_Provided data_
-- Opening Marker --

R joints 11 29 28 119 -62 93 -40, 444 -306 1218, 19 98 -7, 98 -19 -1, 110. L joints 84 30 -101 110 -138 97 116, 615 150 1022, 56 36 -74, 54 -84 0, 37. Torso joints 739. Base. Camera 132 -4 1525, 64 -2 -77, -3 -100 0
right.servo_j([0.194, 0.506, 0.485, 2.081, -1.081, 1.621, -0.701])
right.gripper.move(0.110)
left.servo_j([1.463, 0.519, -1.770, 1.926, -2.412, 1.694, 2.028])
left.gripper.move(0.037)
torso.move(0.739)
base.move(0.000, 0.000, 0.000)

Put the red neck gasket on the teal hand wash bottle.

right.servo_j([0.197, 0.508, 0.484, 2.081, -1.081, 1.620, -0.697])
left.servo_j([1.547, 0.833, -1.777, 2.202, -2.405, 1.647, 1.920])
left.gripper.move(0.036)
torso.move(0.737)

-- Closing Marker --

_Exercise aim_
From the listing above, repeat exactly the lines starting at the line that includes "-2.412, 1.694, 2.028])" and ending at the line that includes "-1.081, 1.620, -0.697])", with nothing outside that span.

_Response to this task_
left.servo_j([1.463, 0.519, -1.770, 1.926, -2.412, 1.694, 2.028])
left.gripper.move(0.037)
torso.move(0.739)
base.move(0.000, 0.000, 0.000)

Put the red neck gasket on the teal hand wash bottle.

right.servo_j([0.197, 0.508, 0.484, 2.081, -1.081, 1.620, -0.697])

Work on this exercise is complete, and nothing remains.